The clinic involved several leg drills and some warm ups and then we ran. All good, but get this: while we ran they video-tapped us. What a genius idea. I can’t believe of all the videos I’ve made from swimming to weight-lifting to rolling, that it never occurred to me, Runner Susan, to video tape myself running***.
There were about twenty of us in the group, and we watched each person run (on. a. big. screen. and. in. slow. motion) while we critiqued and complimented each other. I certainly learned a lot, not from just watching my own videos, but watching others as well. But the most important thing I learned was it’s always good idea to go back and examine the basics.
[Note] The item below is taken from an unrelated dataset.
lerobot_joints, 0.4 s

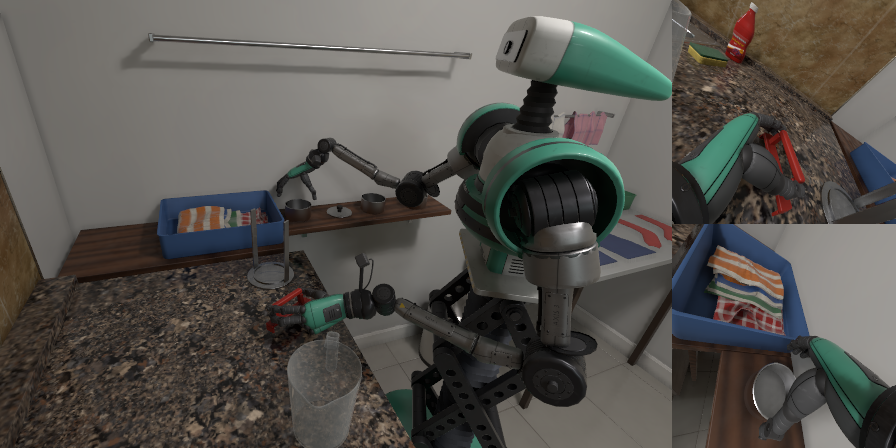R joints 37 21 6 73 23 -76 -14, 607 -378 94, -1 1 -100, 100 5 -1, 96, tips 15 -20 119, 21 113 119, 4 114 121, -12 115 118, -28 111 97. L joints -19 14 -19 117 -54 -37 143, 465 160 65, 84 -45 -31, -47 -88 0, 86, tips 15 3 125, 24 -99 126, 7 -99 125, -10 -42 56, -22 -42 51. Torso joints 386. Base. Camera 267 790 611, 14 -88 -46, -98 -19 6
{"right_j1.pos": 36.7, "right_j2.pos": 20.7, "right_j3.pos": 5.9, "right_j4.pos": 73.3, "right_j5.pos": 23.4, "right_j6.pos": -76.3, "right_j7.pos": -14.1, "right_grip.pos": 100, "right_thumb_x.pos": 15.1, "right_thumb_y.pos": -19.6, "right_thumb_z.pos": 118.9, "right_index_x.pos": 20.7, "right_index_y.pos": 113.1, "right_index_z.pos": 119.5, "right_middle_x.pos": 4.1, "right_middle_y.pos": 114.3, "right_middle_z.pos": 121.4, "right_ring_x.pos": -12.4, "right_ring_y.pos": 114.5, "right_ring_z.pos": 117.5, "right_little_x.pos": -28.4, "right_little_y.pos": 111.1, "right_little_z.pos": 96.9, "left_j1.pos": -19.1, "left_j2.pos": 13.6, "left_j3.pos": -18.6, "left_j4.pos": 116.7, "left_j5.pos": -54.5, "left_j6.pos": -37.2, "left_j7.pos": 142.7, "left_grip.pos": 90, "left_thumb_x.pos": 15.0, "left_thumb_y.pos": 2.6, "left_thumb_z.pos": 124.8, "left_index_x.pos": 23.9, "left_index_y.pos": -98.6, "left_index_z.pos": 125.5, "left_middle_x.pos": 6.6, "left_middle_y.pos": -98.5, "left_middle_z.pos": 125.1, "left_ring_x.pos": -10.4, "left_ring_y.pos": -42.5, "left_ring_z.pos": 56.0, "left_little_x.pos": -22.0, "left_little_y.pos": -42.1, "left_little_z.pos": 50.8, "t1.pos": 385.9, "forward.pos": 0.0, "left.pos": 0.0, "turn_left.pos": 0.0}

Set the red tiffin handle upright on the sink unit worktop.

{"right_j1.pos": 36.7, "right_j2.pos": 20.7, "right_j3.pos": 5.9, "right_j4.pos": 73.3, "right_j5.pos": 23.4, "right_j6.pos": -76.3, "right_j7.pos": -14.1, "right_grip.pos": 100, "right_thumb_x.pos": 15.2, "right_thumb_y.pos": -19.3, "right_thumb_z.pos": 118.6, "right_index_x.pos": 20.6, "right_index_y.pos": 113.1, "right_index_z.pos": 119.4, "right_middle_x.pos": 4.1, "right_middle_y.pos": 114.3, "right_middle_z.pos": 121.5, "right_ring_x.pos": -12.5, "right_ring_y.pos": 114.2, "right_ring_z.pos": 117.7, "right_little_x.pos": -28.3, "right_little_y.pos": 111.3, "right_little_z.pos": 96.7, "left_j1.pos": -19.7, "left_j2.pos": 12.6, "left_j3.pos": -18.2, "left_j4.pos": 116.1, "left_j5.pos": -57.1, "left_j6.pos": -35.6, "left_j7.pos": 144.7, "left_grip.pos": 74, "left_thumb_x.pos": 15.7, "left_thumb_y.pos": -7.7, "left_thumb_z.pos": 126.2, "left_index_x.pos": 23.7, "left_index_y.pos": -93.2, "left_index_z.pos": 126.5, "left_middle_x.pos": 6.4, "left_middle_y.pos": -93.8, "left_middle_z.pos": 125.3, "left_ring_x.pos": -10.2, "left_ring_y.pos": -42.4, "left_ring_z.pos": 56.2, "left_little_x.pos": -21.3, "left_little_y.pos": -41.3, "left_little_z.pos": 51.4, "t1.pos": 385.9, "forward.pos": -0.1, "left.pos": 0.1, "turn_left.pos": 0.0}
Let us bullet point Runner Susan’s form faux pas’ from head to toe – I’m all about saving space.****
- I look at my feet and not 10-12 feet ahead of me
- My arms are too low, I need to bend my elbows more and keep them closer to my body
- I have superman hands, and runners prefer potato chip hands*****
- I lean to far forwards
- I need to bring my quads a little higher and not shuffle my legs as much
- I have a pretty dominant heel-strike******
- Everyone loved my pony-hat from Bondi Band*******
All simple basic things that I didn’t know (or ignored) I was doing, but easy enough to correct. I kept trying to blame all my ailments on everything from my shoes to over-training – but honestly, my form looked pretty bad on film compared to the other runners – and basically, I need to start all over and re-examine every move I make while running. Oh, and basically, I need to eat a few more salads. Seriously, when my buttocks were plastered all over the big screen, I could see where that invisible ten pounds I’ve been griping about was deposited. jiggling. with. every. push. of. the. pause. button.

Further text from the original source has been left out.